Vince D. Calhoun received the bachelor degree in electrical engineering from the University of Kansas, Lawrence, Kansas, in 1991, master degree in biomedical engineering and information systems from Johns Hopkins University, Baltimore, in 1993 and 1996, respectively, and the PhD degree in electrical engineering from the University of Maryland Baltimore County, Baltimore, in 2002. He worked as a senior research engineer at the psychiatric neuroimaging laboratory at Johns Hopkins from 1993 until 2002. He then served as the director of medical image analysis at the Olin Neuropsychiatry Research Center and as an associate professor at Yale University. He is currently the chief technology officer and the director of Image Analysis and MR Research at the Mind Research Network and is a professor in the Departments of Electrical and Computer Engineering (primary), Neurosciences, Psychiatry and Computer Science at the University of New Mexico. He is the author of more than 650 full journal articles and more than 300 technical reports, abstracts, and conference proceedings. Much of his career has been spent on the development of data driven approaches for the analysis of brain imaging data. He has won more than $18 million in NSF and NIH grants on the incorporation of prior information into independent component analysis (ICA) for functional magnetic resonance imaging, data fusion of multimodal imaging and genetics data, and the identification of biomarkers for disease. He is a chartered grant reviewer for NIH. He has organized workshops and special sessions at multiple conferences. He is currently serving on the IEEE Machine Learning for Signal Processing (MLSP) technical committee and previously served as the general chair of the 2005 meeting. He is a reviewer for many journals and is on the editorial board of the Human Brain Mapping and Neuroimage journals. He is a senior member of the IEEE, the Organization for Human Brain Mapping, the International Society for Magnetic Resonance in Medicine, and the American College of Neuropsychopharmacology.

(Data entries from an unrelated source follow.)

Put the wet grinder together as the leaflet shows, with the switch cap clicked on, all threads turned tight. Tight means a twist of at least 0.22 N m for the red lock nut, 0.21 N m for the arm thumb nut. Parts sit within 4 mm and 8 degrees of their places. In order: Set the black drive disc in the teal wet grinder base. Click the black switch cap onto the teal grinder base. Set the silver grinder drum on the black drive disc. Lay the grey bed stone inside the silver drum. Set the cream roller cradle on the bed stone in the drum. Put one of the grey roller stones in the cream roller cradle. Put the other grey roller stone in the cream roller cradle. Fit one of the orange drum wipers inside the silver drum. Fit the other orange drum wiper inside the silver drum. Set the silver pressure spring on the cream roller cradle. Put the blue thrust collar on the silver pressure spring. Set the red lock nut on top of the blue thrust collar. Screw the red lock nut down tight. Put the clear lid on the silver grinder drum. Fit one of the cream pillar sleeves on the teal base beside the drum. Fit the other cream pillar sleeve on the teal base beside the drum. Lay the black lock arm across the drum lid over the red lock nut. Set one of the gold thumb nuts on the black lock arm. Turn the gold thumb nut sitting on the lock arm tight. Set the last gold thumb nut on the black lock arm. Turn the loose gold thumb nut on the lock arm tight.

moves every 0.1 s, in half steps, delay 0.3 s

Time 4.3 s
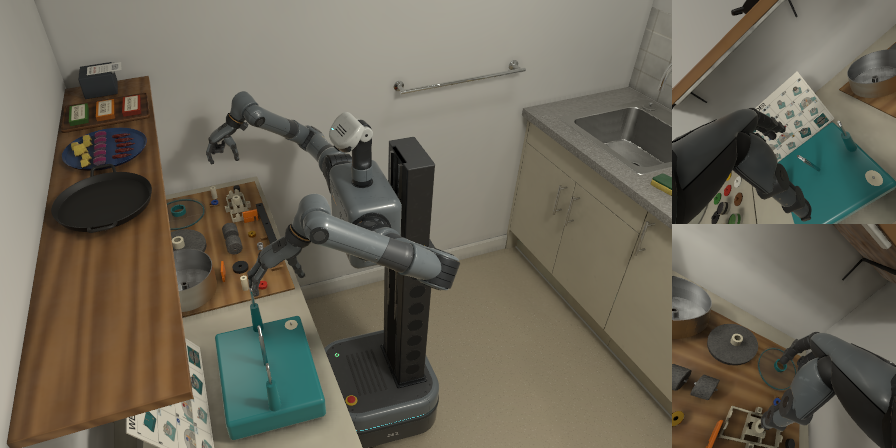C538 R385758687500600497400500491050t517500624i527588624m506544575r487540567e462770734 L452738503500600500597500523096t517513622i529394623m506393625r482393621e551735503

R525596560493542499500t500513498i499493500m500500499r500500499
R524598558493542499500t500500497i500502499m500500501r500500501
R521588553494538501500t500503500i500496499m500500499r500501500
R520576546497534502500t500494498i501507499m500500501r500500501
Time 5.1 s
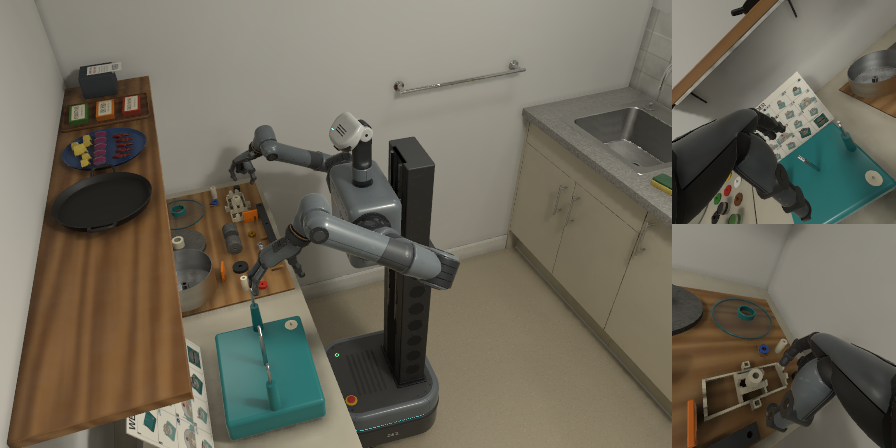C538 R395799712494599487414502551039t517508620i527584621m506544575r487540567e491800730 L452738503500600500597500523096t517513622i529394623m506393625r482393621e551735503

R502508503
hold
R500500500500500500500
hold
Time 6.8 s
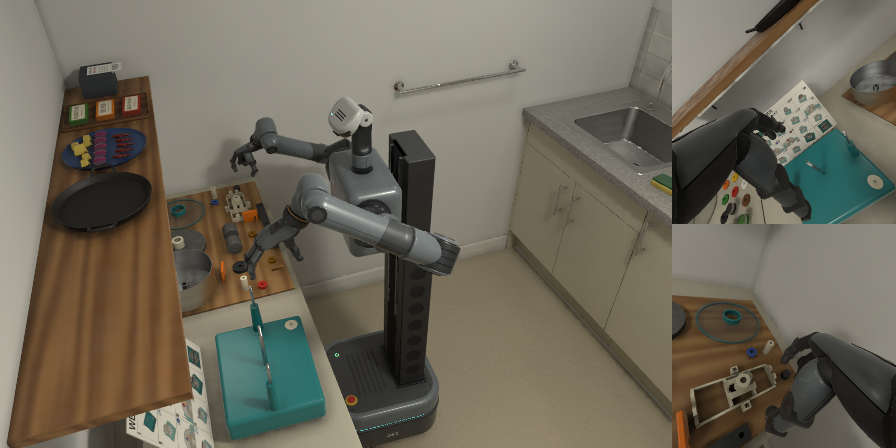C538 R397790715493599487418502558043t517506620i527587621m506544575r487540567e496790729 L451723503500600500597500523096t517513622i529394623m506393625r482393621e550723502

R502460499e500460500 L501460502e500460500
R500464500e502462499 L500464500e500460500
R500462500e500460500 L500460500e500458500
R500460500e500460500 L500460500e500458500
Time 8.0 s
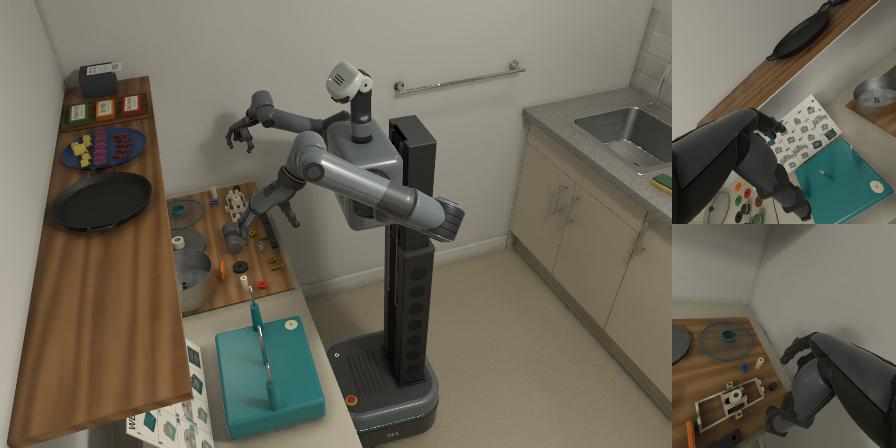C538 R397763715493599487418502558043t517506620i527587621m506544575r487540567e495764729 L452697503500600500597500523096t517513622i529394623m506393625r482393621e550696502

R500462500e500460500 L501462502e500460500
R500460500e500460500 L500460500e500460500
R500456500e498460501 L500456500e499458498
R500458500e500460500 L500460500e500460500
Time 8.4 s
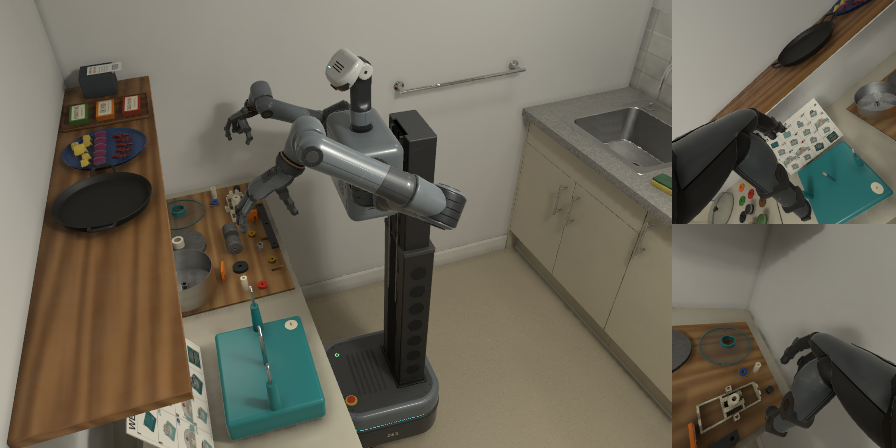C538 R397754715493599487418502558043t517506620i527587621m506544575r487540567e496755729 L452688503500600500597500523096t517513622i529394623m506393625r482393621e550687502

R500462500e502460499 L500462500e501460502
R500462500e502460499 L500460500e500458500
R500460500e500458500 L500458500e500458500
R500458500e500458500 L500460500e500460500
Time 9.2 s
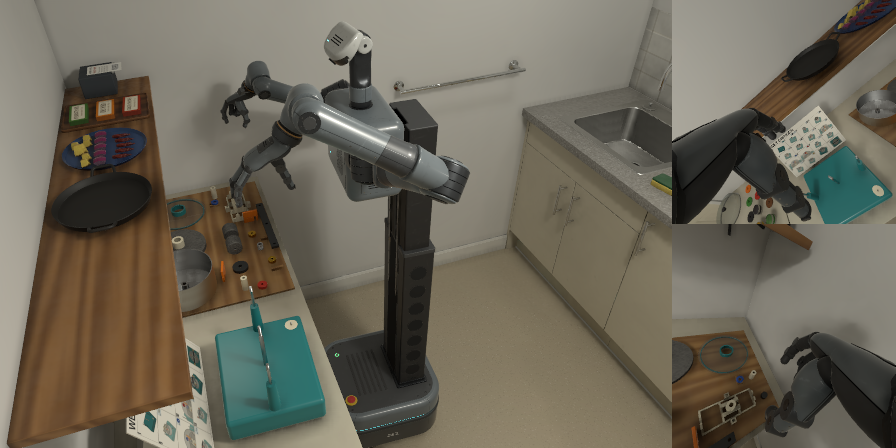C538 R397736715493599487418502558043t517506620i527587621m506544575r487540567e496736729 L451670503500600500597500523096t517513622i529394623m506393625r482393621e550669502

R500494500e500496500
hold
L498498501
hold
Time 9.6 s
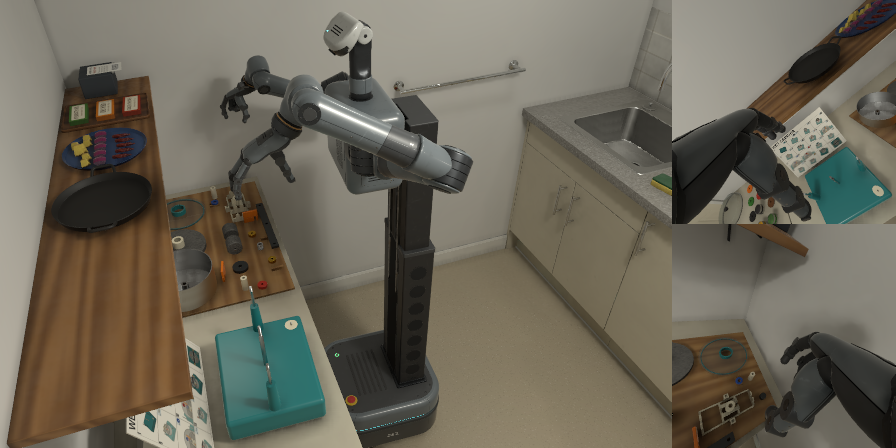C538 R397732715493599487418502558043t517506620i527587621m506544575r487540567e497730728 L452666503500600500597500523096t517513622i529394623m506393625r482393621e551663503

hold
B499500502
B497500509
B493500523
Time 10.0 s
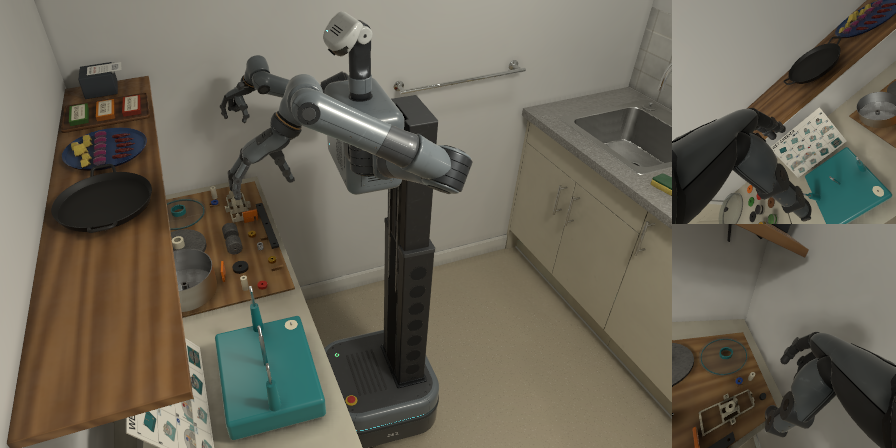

Yu-Ping Wang received the B.S. degree in applied mathematics from Tianjin University, China, in 1990, and the M.S. degree in computational mathematics and the PhD degree in communications and electronic systems from Xi’an Jiaotong University, China, in 1993 and 1996, respectively. After his graduation, he had visiting positions at the Center for Wavelets, Approximation and Information Processing of the National University of Singapore and Washington University Medical School in St. Louis. From 2000 to 2003, he worked as a senior research engineer at Perceptive Scientific Instruments, Inc., and then Advanced Digital Imaging Research, LLC, Houston, Texas. In the fall of 2003, he returned to academia as an assistant professor of computer science and electrical engineering with the University of Missouri-Kansas City. He is currently a professor of biomedical engineering and biostatistics & bioinformatics with the Tulane University School of Science and Engineering & School of Public Health and Tropical Medicine. He is also a member of the Tulane Center of Bioinformatics and Genomics, Tulane Cancer Center, and Tulane Neuroscience Program. His research interests include computer vision, signal processing, and machine learning with applications to biomedical imaging and bioinformatics, where he has over 200 peer reviewed publications. He has served on numerous program committees and NSF/NIH review panels, and served as editors for several journals such as Neuroscience Methods. He is a senior member of the IEEE.